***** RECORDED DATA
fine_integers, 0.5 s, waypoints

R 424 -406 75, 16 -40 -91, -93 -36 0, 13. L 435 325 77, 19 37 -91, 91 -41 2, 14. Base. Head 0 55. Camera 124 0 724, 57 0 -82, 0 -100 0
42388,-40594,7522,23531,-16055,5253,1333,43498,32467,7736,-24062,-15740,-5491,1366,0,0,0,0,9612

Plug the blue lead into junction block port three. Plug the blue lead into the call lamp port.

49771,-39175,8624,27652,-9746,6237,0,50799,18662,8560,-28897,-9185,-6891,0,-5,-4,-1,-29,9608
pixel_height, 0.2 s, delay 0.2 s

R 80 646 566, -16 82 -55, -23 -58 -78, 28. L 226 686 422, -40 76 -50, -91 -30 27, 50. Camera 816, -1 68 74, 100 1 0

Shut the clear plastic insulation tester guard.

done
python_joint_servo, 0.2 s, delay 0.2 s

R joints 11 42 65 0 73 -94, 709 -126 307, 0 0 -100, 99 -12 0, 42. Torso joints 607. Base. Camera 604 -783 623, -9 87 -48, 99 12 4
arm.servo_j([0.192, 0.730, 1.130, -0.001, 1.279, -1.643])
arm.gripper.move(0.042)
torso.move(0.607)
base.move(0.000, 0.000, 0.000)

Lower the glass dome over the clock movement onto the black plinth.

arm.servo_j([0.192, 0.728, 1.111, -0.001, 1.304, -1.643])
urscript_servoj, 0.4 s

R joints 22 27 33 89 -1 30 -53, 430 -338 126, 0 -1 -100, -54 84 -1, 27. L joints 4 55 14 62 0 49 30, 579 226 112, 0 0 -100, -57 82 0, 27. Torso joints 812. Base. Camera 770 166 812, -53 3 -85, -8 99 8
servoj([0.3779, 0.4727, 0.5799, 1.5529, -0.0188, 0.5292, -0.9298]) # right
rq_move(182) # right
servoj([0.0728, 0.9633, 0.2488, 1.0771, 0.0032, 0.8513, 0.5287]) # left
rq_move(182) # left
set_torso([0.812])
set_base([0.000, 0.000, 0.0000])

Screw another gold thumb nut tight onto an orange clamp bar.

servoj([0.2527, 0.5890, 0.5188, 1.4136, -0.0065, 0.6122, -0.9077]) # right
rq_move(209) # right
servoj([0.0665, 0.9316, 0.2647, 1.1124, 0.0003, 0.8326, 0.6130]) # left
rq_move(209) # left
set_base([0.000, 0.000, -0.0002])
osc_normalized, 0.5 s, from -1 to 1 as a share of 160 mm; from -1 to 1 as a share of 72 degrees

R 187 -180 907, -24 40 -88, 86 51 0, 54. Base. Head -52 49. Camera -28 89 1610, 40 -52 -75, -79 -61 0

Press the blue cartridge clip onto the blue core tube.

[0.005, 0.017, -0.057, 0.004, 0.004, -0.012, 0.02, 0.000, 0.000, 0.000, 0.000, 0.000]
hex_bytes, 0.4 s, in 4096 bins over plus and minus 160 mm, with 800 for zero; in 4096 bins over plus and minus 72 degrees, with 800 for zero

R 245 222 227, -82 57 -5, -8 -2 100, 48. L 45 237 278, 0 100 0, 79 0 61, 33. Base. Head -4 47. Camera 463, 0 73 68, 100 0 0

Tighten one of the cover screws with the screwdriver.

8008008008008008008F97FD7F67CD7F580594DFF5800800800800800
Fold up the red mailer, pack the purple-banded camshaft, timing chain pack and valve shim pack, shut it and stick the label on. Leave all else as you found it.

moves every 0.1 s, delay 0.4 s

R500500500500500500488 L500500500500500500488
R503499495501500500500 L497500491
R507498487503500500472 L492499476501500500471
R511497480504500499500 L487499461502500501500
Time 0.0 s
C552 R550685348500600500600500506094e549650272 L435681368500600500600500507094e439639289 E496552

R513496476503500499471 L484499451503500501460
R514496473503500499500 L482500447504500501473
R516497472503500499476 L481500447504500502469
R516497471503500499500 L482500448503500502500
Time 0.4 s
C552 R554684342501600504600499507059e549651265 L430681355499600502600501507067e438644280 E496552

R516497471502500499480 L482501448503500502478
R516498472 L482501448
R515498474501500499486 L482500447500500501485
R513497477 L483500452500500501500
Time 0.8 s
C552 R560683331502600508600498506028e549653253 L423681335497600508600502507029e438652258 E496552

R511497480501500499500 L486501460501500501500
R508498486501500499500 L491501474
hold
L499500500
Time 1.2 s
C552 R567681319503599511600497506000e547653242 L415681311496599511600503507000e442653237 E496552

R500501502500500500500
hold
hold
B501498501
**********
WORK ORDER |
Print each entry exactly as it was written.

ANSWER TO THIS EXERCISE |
fine_integers, 0.5 s, waypoints

R 424 -406 75, 16 -40 -91, -93 -36 0, 13. L 435 325 77, 19 37 -91, 91 -41 2, 14. Base. Head 0 55. Camera 124 0 724, 57 0 -82, 0 -100 0
42388,-40594,7522,23531,-16055,5253,1333,43498,32467,7736,-24062,-15740,-5491,1366,0,0,0,0,9612

Plug the blue lead into junction block port three. Plug the blue lead into the call lamp port.

49771,-39175,8624,27652,-9746,6237,0,50799,18662,8560,-28897,-9185,-6891,0,-5,-4,-1,-29,9608
pixel_height, 0.2 s, delay 0.2 s

R 80 646 566, -16 82 -55, -23 -58 -78, 28. L 226 686 422, -40 76 -50, -91 -30 27, 50. Camera 816, -1 68 74, 100 1 0

Shut the clear plastic insulation tester guard.

done
python_joint_servo, 0.2 s, delay 0.2 s

R joints 11 42 65 0 73 -94, 709 -126 307, 0 0 -100, 99 -12 0, 42. Torso joints 607. Base. Camera 604 -783 623, -9 87 -48, 99 12 4
arm.servo_j([0.192, 0.730, 1.130, -0.001, 1.279, -1.643])
arm.gripper.move(0.042)
torso.move(0.607)
base.move(0.000, 0.000, 0.000)

Lower the glass dome over the clock movement onto the black plinth.

arm.servo_j([0.192, 0.728, 1.111, -0.001, 1.304, -1.643])
urscript_servoj, 0.4 s

R joints 22 27 33 89 -1 30 -53, 430 -338 126, 0 -1 -100, -54 84 -1, 27. L joints 4 55 14 62 0 49 30, 579 226 112, 0 0 -100, -57 82 0, 27. Torso joints 812. Base. Camera 770 166 812, -53 3 -85, -8 99 8
servoj([0.3779, 0.4727, 0.5799, 1.5529, -0.0188, 0.5292, -0.9298]) # right
rq_move(182) # right
servoj([0.0728, 0.9633, 0.2488, 1.0771, 0.0032, 0.8513, 0.5287]) # left
rq_move(182) # left
set_torso([0.812])
set_base([0.000, 0.000, 0.0000])

Screw another gold thumb nut tight onto an orange clamp bar.

servoj([0.2527, 0.5890, 0.5188, 1.4136, -0.0065, 0.6122, -0.9077]) # right
rq_move(209) # right
servoj([0.0665, 0.9316, 0.2647, 1.1124, 0.0003, 0.8326, 0.6130]) # left
rq_move(209) # left
set_base([0.000, 0.000, -0.0002])
osc_normalized, 0.5 s, from -1 to 1 as a share of 160 mm; from -1 to 1 as a share of 72 degrees

R 187 -180 907, -24 40 -88, 86 51 0, 54. Base. Head -52 49. Camera -28 89 1610, 40 -52 -75, -79 -61 0

Press the blue cartridge clip onto the blue core tube.

[0.005, 0.017, -0.057, 0.004, 0.004, -0.012, 0.02, 0.000, 0.000, 0.000, 0.000, 0.000]
hex_bytes, 0.4 s, in 4096 bins over plus and minus 160 mm, with 800 for zero; in 4096 bins over plus and minus 72 degrees, with 800 for zero

R 245 222 227, -82 57 -5, -8 -2 100, 48. L 45 237 278, 0 100 0, 79 0 61, 33. Base. Head -4 47. Camera 463, 0 73 68, 100 0 0

Tighten one of the cover screws with the screwdriver.

8008008008008008008F97FD7F67CD7F580594DFF5800800800800800
Fold up the red mailer, pack the purple-banded camshaft, timing chain pack and valve shim pack, shut it and stick the label on. Leave all else as you found it.

moves every 0.1 s, delay 0.4 s

R500500500500500500488 L500500500500500500488
R503499495501500500500 L497500491
R507498487503500500472 L492499476501500500471
R511497480504500499500 L487499461502500501500
Time 0.0 s
C552 R550685348500600500600500506094e549650272 L435681368500600500600500507094e439639289 E496552

R513496476503500499471 L484499451503500501460
R514496473503500499500 L482500447504500501473
R516497472503500499476 L481500447504500502469
R516497471503500499500 L482500448503500502500
Time 0.4 s
C552 R554684342501600504600499507059e549651265 L430681355499600502600501507067e438644280 E496552

R516497471502500499480 L482501448503500502478
R516498472 L482501448
R515498474501500499486 L482500447500500501485
R513497477 L483500452500500501500
Time 0.8 s
C552 R560683331502600508600498506028e549653253 L423681335497600508600502507029e438652258 E496552

R511497480501500499500 L486501460501500501500
R508498486501500499500 L491501474
hold
L499500500
Time 1.2 s
C552 R567681319503599511600497506000e547653242 L415681311496599511600503507000e442653237 E496552

R500501502500500500500
hold
hold
B501498501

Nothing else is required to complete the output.